張冠宇



在北京首都博物館永久收藏的藝術作品中,有一幅高6.3米,寬4.6米的巨幅油畫惹人注目,亦被國人熟悉。這就是中華人民共和國成立60周年慶典時,被游行群眾簇擁著通過天安門廣場的中國共產黨第三代領導人、原中共中央總書記江澤民同志的油畫肖像。
畫面上身著藍灰色中山裝的江澤民同志在暗紅色的背景下左手扶欄,右手揮揚,神情莊重,眉宇軒昂,給人留下深刻印象。
這一巨幅油畫肖像的創作者,就是著名人物肖像畫家王曉宏。
策馬藝術草原 實現人生夢想
初識王曉宏,是將近新千年一個冬季的下午,毛澤東機要秘書張玉鳳大姐打電話對我說:“冠宇,知道你也喜歡繪畫,想給你介紹個畫界的新朋友,他的名字叫王曉宏。”
當我如約來到位于北京北四環外王曉宏的家,才知道這并非一位女子,而是一個熱情質樸的內蒙漢子。其時,他正在為張玉鳳大姐畫油畫肖像。
在其并不寬敞的居家與畫室兼用的房間里,零散地堆滿了各種畫冊與畫具,墻上則張掛著他畫的各種肖像與寫生。
當時給我留下的深刻印象是,這是一位勤奮忘我,不大注重物質,但把藝術看得比生活還重的油畫家。
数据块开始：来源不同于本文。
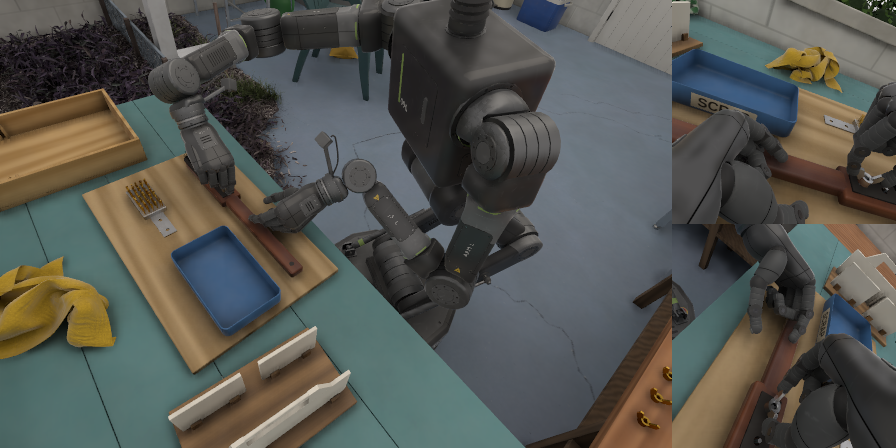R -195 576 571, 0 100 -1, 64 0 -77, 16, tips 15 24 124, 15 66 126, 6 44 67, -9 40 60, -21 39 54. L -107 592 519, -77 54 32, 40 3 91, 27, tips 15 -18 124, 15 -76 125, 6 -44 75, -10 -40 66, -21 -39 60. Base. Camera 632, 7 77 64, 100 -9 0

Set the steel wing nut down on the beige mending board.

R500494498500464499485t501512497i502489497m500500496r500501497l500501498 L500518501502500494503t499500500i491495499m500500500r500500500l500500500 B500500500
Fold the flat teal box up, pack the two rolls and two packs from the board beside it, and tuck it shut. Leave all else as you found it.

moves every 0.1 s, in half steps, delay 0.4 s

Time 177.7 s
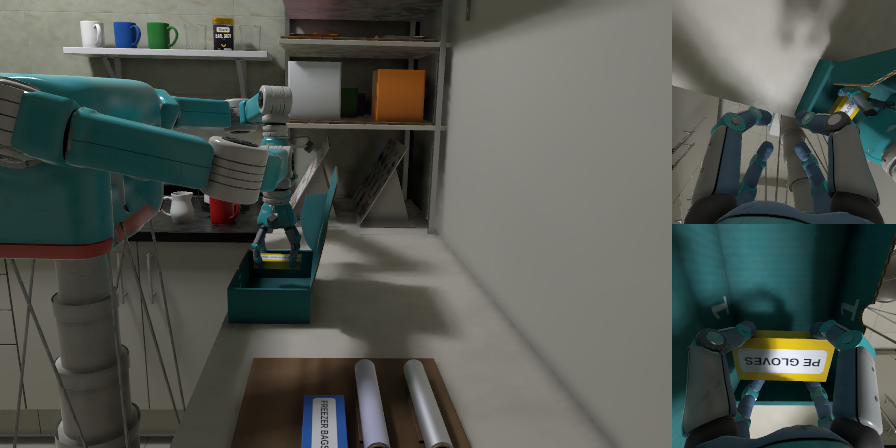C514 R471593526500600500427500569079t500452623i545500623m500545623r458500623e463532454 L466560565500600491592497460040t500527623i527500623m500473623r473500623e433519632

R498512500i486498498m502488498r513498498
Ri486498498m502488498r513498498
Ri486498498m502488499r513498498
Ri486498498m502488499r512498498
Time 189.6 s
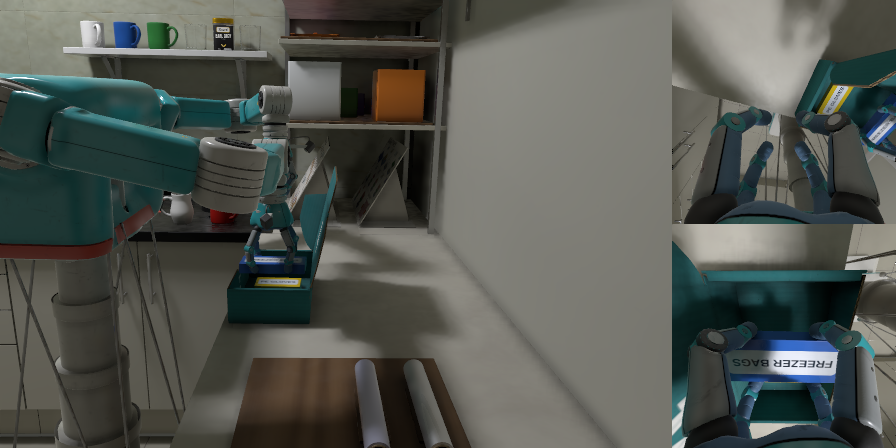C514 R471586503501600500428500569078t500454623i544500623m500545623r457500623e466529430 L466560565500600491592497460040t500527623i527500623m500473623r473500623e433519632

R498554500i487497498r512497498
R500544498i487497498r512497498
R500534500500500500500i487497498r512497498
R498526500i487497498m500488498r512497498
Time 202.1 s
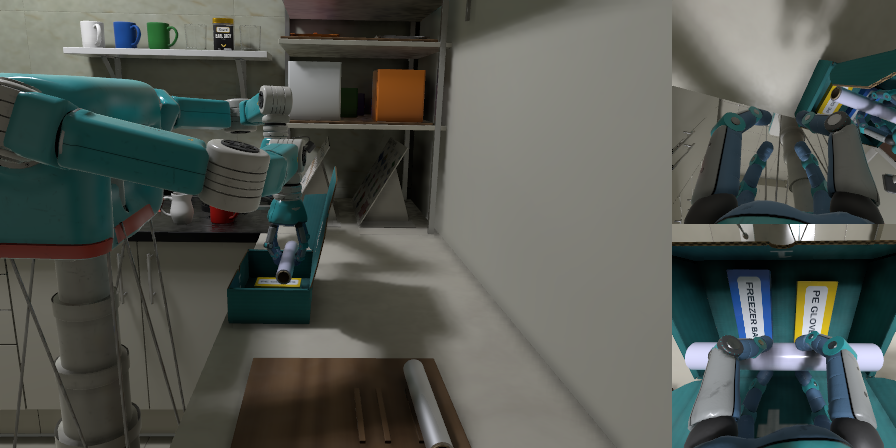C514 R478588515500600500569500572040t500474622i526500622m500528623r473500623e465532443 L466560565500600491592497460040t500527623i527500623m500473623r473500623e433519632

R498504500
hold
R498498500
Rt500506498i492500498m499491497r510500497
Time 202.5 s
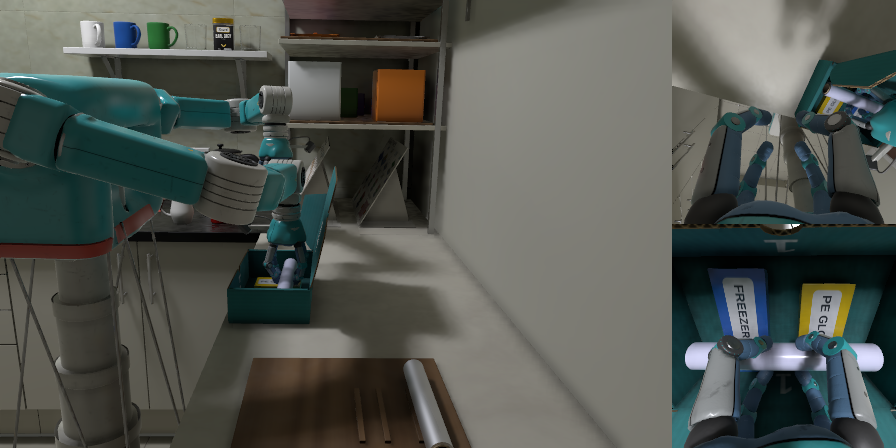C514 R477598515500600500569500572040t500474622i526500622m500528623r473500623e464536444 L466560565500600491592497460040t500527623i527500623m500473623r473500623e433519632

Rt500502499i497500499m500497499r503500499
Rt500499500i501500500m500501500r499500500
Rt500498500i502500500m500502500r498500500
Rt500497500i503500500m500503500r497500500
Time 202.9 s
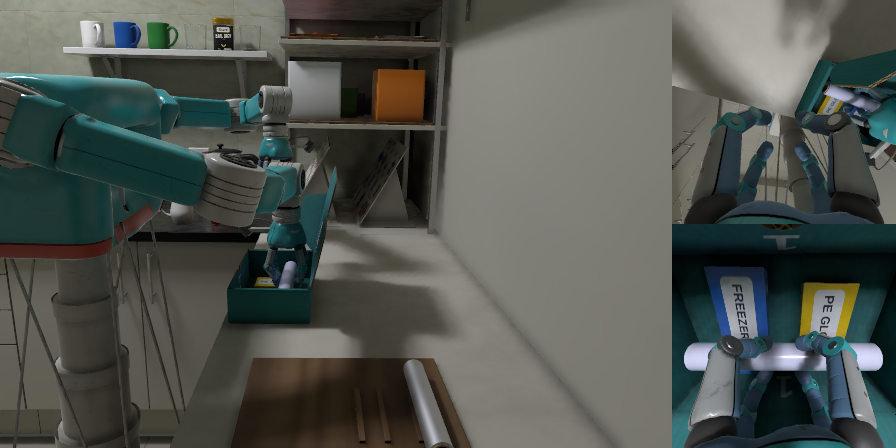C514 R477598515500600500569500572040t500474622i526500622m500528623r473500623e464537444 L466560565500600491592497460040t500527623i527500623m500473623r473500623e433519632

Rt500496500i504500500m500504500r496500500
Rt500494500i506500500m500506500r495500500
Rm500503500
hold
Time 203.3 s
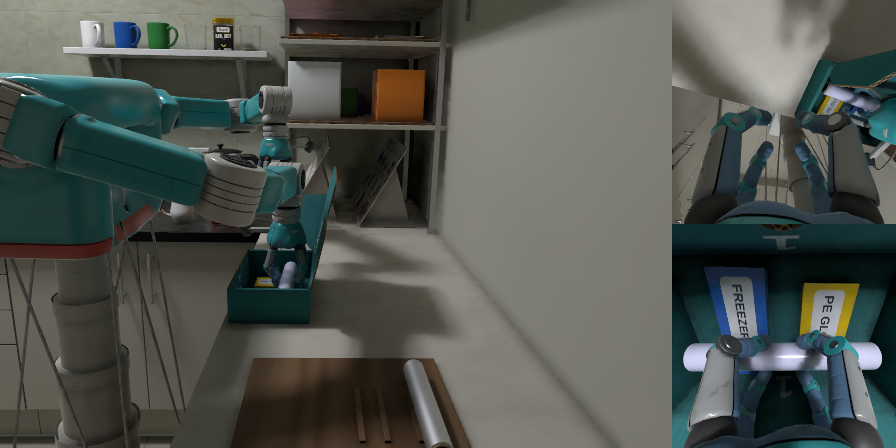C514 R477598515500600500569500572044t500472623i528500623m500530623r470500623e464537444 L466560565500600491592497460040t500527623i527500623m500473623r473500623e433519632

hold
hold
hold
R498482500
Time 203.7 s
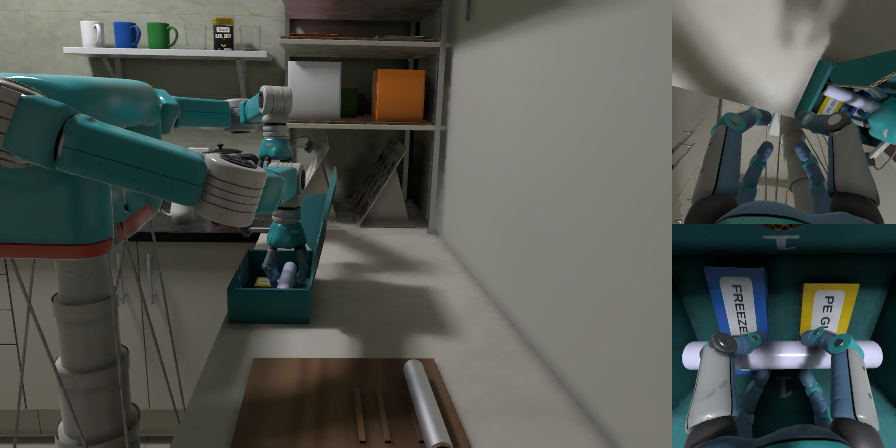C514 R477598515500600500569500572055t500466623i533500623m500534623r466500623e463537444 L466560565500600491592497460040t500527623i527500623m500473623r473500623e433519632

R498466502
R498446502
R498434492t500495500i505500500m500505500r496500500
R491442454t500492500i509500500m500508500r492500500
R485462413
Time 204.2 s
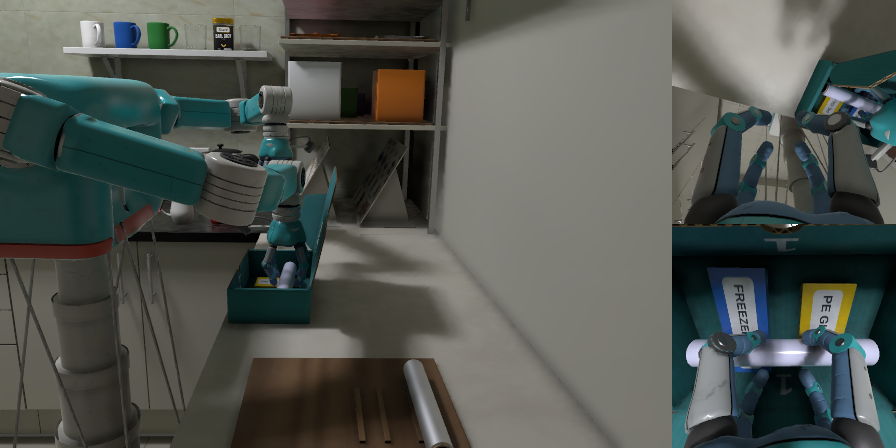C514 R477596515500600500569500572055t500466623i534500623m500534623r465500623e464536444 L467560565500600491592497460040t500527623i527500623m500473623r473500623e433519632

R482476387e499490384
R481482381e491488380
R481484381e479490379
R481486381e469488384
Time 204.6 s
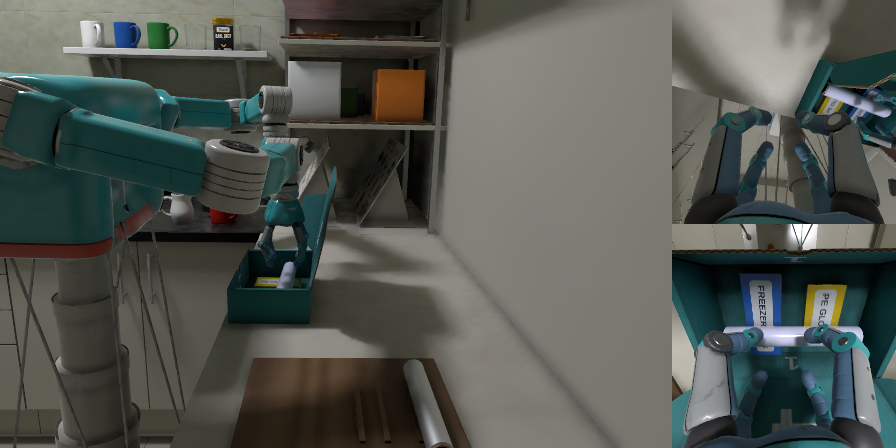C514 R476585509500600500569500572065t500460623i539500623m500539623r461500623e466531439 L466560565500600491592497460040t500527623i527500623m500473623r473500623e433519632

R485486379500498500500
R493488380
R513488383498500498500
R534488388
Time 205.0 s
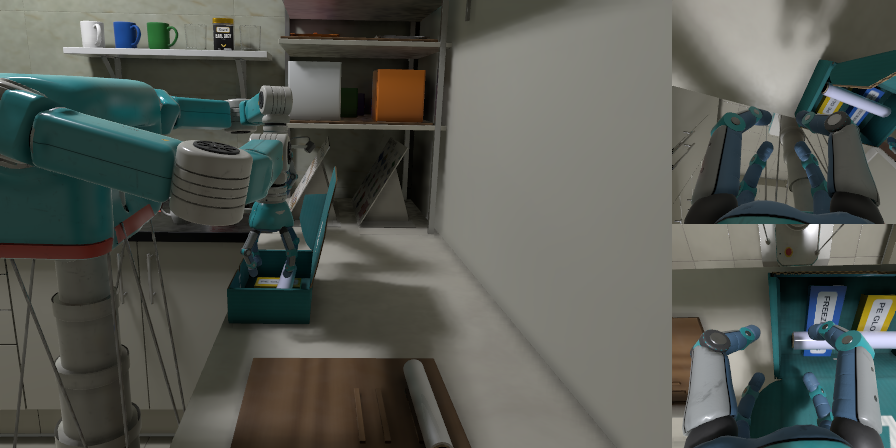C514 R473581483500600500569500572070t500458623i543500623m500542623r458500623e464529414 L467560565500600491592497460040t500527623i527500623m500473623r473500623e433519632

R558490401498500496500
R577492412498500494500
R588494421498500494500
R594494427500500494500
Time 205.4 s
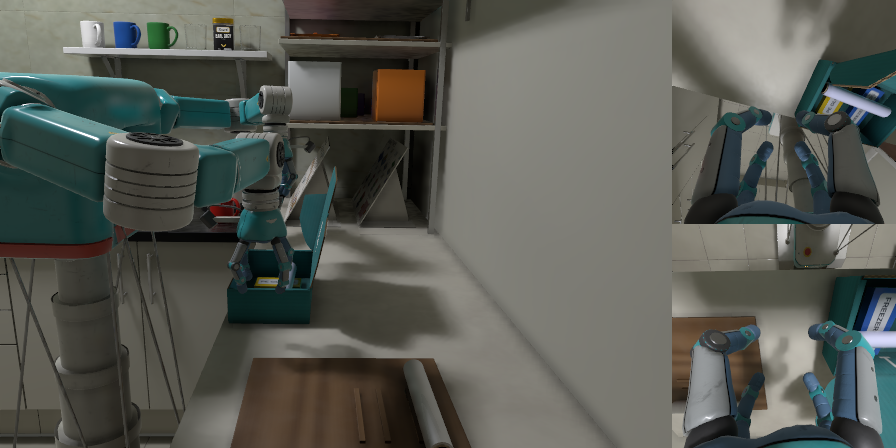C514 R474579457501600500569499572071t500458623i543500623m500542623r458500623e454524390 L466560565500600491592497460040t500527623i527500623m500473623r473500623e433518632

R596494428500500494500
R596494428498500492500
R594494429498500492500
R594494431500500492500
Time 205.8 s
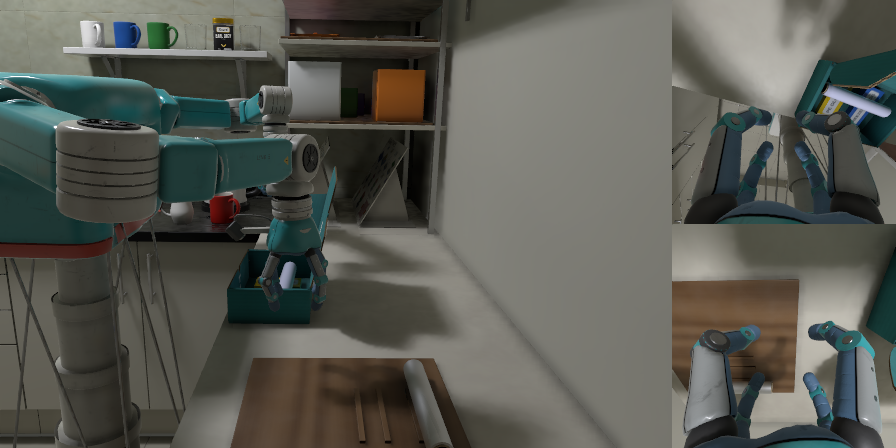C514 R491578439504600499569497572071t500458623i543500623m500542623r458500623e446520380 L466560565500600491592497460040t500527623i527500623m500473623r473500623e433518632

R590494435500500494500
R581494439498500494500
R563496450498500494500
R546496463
因本人也畫油畫,與他的共同語言自然很多,彼此很快拉近了心理距離,而最令我感慨的,是他對繪畫藝術的癡迷追求與執著堅守,以及因此引發的認同與贊佩。
依筆者淺見:每一時代凡有標志性人物出現,表面看是出于偶然,實際卻是造物主借助偶然點燃了必然所激發出的火種。
1960年代出生于內蒙古包頭市的王曉宏,幼時雖還懵懂無知,唯獨對繪畫喜愛得近于沉迷。家里的大伯王振基是位遠近知名的民間畫匠,他所畫的花鳥魚蟲、山水亭榭,就像是蓄滿能量的燧石,撞擊出侄子心底的多彩與絢麗。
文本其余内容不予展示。